Context: Beijing on Sunday announced an anti-dumping probe against chemical imports from the US and EU, days after the White House jacked up import tariffs on Chinese green technologies. Brussels has opened investigations into allegedly unfair subsidies of Chinese solar panels and electric vehicles.

Von der Leyen, speaking as the lead candidate of the centre-right European People’s party at next month’s European parliament elections, denied the EU was already in a trade war against China, and said Brussels’ approach should be “different” from the US.

“Let’s say we share some of the concerns of our American counterparts. [But] our approach is different. The Americans have just applied blanket tariffs,” she told the FT. “We want competition, we want to trade together, but we want it to be fair and by the rules.”

“We see China, for example . . . producing massive overcapacity with artificially cheap products and flooding our market, and our companies having problems to access the Chinese market under fair conditions,” she added. “And we see the topic of forced technology transfer. These are topics that are of concern.”

Von der Leyen said she expected the EU probe announced last September would conclude that Chinese electric vehicles have benefited from “excessive production subsidies”, and that the response would be “that the level of duties would correspond to the level of damage done”.

“So it’s a more differentiated, targeted approach [than the US] . . . we want to signal, it’s not about closing the market or protectionism,” she added. “We want to de-risk, not decouple [from China]. And now we’re developing the toolbox.”

Chart du jour: Feeling the pain

The public mood in advanced countries remains low as households reel from the cost of living crisis.

Gossip girl

A scandal involving Austria’s leading Green candidate for the EU elections and her allegedly doubtful relationship with the truth has been dominating local headlines over the past week, writes Sam Jones.

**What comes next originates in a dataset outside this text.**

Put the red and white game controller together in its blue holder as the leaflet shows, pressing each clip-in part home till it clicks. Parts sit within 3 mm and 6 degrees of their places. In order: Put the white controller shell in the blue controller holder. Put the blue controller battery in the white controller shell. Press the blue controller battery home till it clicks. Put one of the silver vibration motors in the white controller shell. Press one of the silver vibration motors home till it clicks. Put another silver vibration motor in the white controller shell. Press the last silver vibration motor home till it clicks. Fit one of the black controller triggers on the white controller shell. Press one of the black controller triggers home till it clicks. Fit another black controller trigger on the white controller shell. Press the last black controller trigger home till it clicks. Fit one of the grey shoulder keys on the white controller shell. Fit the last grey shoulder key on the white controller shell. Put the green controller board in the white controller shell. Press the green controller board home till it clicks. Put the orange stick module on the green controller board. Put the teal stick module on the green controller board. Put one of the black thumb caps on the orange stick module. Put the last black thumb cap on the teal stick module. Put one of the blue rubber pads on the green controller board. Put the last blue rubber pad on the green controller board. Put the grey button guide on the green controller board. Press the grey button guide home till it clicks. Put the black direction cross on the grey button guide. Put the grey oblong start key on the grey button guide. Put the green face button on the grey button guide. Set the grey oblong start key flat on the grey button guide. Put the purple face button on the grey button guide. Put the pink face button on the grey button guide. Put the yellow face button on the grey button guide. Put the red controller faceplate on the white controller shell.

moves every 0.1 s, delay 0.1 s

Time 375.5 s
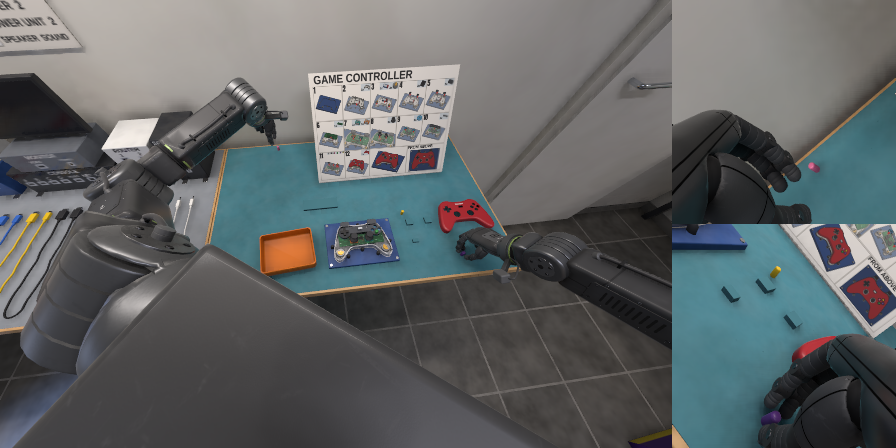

Context: Lena Schilling seemed to be the perfect candidate. The charismatic and photogenic 23-year-old environmental activist from the Fridays For Future movement was supposed to guarantee a boost for Austria’s Greens, the minority partner in Austria’s coalition government.

But earlier this month, revelations by Austrian newspaper Der Standard threw that all into doubt.

The journalists uncovered that the young Green signed a cease-and-desist declaration relating to statements she made about two former friends, a prominent activist couple. Schilling had told others that the man in the couple was beating his wife who suffered a miscarriage as a result, which the wife called “lies”.

Other cases were cited: Schilling was accused of wrongly claiming to have had an affair with a journalist, putting his career at risk, and a senior politician had to resign because of rumours allegedly spread by Schilling.

Schilling has said the attacks are an unjustified intrusion into her private life intended to distract from her political credentials.

Party bosses have stood by her. Last week Green leader Werner Kogler dismissed the accusations as “grumbling and farting” from jealous political rivals.

But voters seem to have lost faith in the Green prodigy. Schilling is now one of the least trusted politicians in the country, according to polls.

Criticism has come mostly from the left — so much so that the Greens last week gained an unlikely supporter: Harald Vilimsky, lead candidate for the far-right Freedom party, in a TV debate defended his young rival as the victim of a hidden and nefarious liberal establishment.

What to watch today

  1. EU general affairs ministers meet in Brussels.

  2. EU-Moldova association council

  3. EU telecommunications ministers meet.